PL6-SN-08 - Spray-dried Plasma: A Multi-center, Prospective, Randomized, Dose-escalation Cohort Safety Clinical Trial

Background/Case Studies: Plasma transfused pre-hospital to patients at risk for hemorrhagic shock has been shown to reduce mortality. Cold chain, manufacturing and logistical challenges have limited the availability of this life-saving product. Currently available dried plasma products are packaged in glass bottles, which are not ideal for pre-hospital settings.  A new spray-dried plasma, Frontline On-Demand Plasma (ODP), has been developed and is packaged in a plastic bag. This study reports the results of a first-in-human dose-escalation clinical trial evaluating this product.

Study

Design/Methods: Twenty-four healthy volunteers were sequentially enrolled into three dose-escalation cohorts, with a partial double-blind crossover arm in Cohort 3. All plasma used was autologous, collected via apheresis (600-840 mL donations, up to 4 times).  Infusions took place at 2 clinical sites.
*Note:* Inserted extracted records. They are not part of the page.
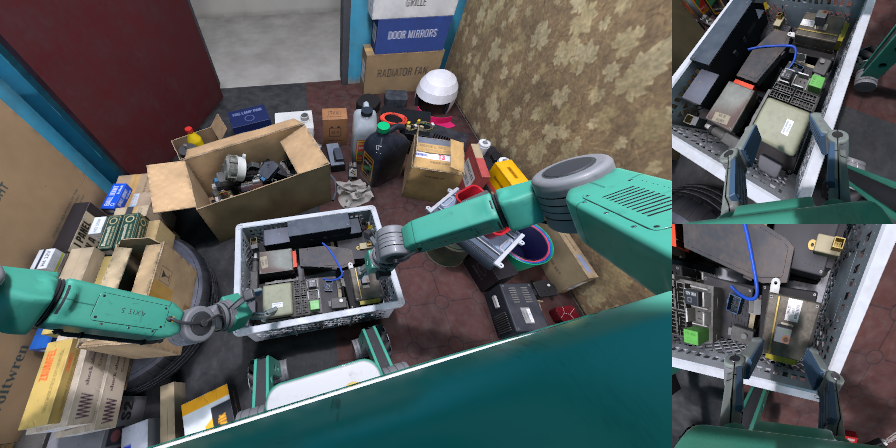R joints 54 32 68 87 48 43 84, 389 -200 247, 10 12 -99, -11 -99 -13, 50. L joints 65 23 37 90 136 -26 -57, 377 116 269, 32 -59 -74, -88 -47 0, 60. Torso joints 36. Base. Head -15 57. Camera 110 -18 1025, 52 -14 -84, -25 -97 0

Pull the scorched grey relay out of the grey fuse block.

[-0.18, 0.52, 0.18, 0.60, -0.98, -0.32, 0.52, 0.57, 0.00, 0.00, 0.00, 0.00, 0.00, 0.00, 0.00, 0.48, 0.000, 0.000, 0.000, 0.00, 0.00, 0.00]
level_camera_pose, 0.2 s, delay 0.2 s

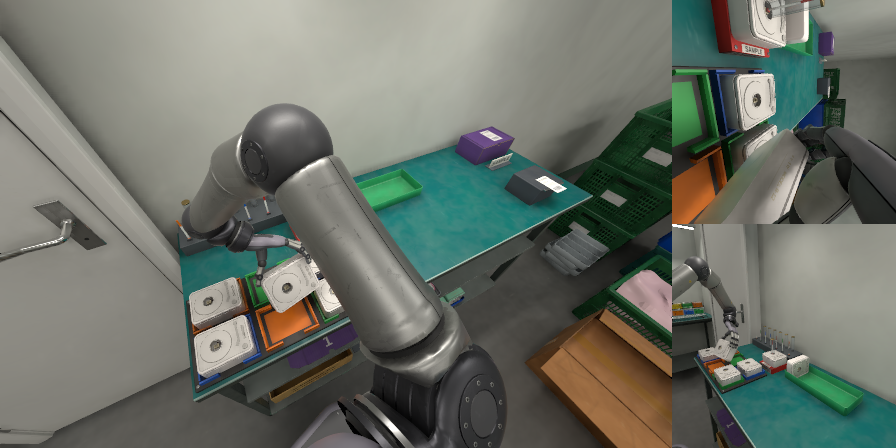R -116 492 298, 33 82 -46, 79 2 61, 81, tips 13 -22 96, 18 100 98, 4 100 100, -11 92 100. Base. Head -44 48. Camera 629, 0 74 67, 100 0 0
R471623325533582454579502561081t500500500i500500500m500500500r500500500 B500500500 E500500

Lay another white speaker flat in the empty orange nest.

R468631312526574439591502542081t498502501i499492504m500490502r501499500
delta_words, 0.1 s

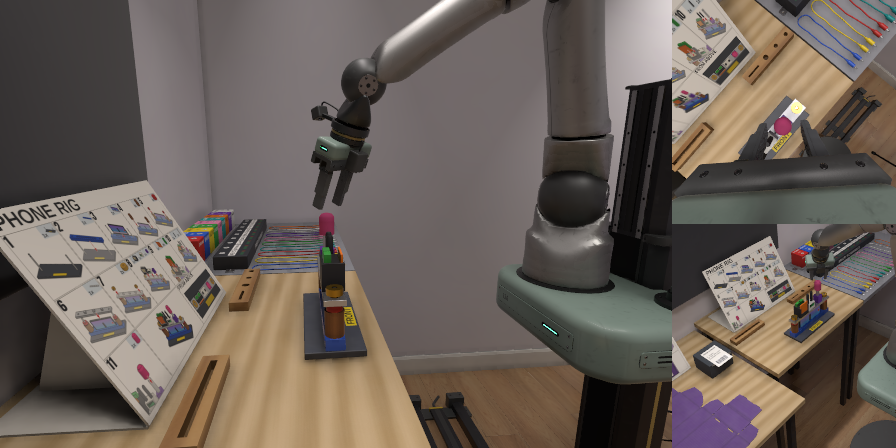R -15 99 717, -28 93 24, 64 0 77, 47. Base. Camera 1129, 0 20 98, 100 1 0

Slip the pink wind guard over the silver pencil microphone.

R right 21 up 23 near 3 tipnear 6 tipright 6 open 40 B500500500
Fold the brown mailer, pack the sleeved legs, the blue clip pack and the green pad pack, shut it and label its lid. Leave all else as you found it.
Plasma was initially processed into PF24, with half of each collection further processed into ODP. Cohort 1 (n=6) received a single unit open-label infusion of 200 mL ODP; Cohort 2 (n=6) received a two-unit open-label infusions of 400 mL ODP; and Cohort 3 (n=12) was randomized to receive 800 mL (4 units) of PF24 and 4 units of ODP in a partial, randomized, double-blind crossover design, with a 14-day washout period between infusions. Subjects were monitored for 28 days after each infusion. The primary outcome was treatment-emergent adverse events (TEAEs).
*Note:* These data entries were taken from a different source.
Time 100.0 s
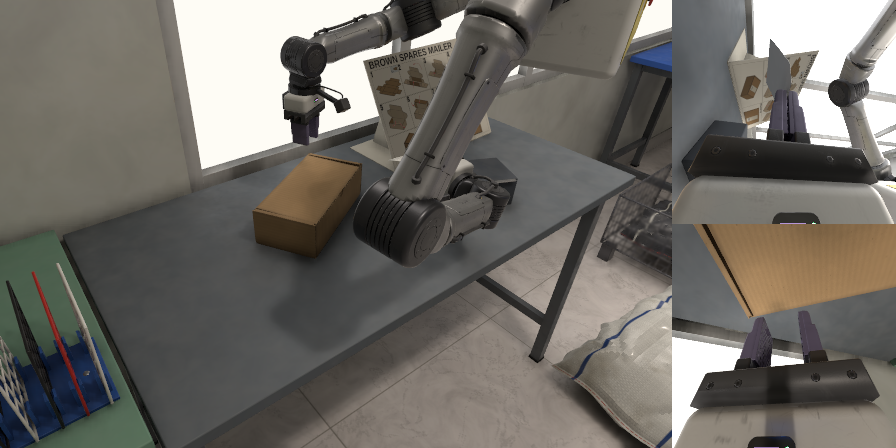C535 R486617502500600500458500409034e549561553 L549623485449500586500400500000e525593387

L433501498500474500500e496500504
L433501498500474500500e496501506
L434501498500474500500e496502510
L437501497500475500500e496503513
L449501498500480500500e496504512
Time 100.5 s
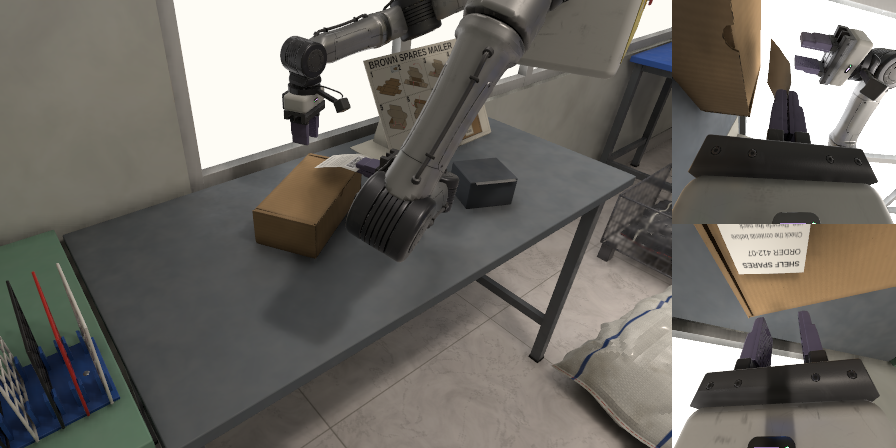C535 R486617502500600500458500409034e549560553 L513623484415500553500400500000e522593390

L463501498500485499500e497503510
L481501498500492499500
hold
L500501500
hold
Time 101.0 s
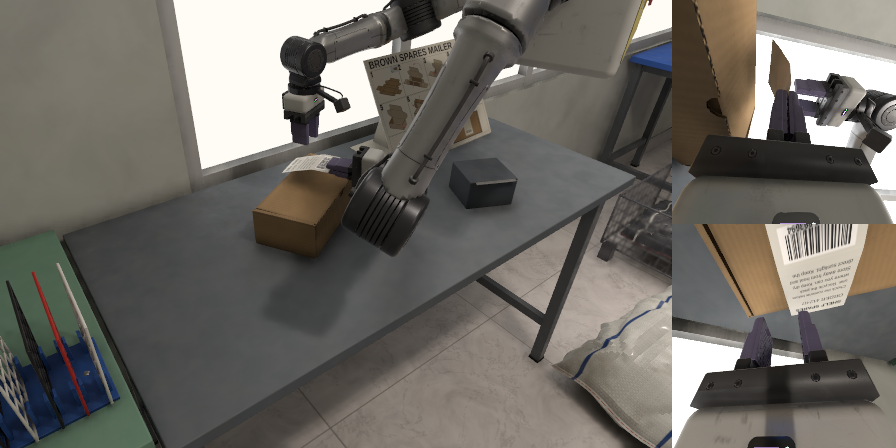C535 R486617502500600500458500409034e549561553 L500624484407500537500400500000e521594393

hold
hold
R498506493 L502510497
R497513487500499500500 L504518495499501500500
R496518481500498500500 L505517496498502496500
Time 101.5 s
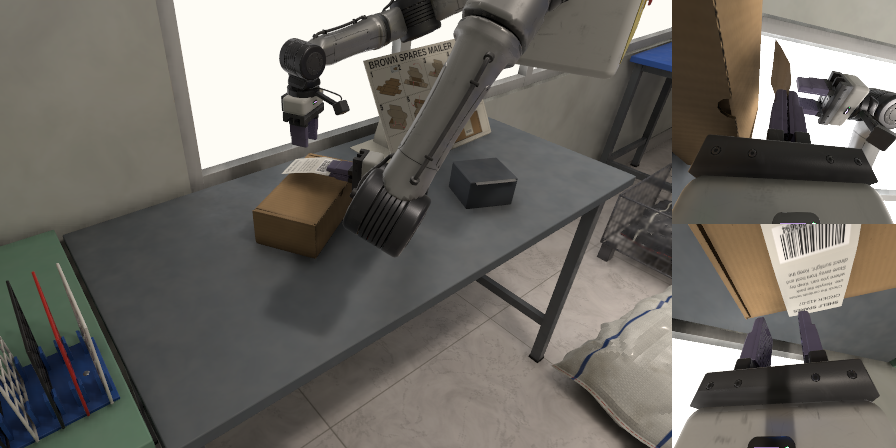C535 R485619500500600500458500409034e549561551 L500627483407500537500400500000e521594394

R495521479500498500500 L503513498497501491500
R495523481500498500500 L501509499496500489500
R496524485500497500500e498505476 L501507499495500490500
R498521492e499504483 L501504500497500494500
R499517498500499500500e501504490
Results/Findings: All 24 subjects completed the study, and all infusions were well tolerated. A total of 66 ODP units were manufactured with no unit breakage. In Cohort 3 there were 26 adverse events, 21 of which were TEAEs and all of which were determined to be unrelated or unlikely related to study product.  There were no SAEs.  The most common TEAE was headache, with no clear temporal relationship to infusion and occurring at equal frequency in both ODP and PF24 arms.  Minor elevations in protein C, protein S, thrombin-antithrombin complexes, and prothrombin fragment 1+2 levels were observed, but none were considered clinically significant. Minimal D-dimer elevations (less than 2.1 ug/mL) occurred in 7 subjects, without clinical signs of thromboembolic events or clear association with ODP versus PF24.  Out-of-range values for specialized coagulation tests were observed equally in both groups.
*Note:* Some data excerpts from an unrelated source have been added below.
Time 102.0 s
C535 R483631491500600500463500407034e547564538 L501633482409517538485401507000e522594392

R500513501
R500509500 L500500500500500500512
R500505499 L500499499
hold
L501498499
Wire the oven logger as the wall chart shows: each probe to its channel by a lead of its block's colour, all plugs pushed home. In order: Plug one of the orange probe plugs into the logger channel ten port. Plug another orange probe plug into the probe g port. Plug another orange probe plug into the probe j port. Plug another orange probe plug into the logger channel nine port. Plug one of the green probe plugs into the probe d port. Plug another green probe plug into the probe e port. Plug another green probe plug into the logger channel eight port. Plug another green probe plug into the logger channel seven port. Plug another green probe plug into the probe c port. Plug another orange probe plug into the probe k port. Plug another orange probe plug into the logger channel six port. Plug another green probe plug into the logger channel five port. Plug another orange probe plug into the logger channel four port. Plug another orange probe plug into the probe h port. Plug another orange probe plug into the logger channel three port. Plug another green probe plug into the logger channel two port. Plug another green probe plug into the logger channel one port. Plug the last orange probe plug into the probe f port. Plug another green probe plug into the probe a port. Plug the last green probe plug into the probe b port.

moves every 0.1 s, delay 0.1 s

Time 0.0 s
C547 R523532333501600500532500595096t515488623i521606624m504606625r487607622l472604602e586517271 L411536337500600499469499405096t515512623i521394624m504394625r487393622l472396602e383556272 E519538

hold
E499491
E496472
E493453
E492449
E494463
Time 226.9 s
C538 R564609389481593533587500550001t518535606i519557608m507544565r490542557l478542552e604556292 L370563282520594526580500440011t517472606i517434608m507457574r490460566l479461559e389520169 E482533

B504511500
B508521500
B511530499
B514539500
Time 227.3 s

Conclusions: This multi-center, dose-escalation clinical trial demonstrated that spray-dried plasma (Frontline ODP) is comparable in safety and potency to standard frozen plasma. No thromboembolic events were observed. The product's compressible plastic packaging and ease of reconstitution may enable faster preparation and use in resuscitation of bleeding patients.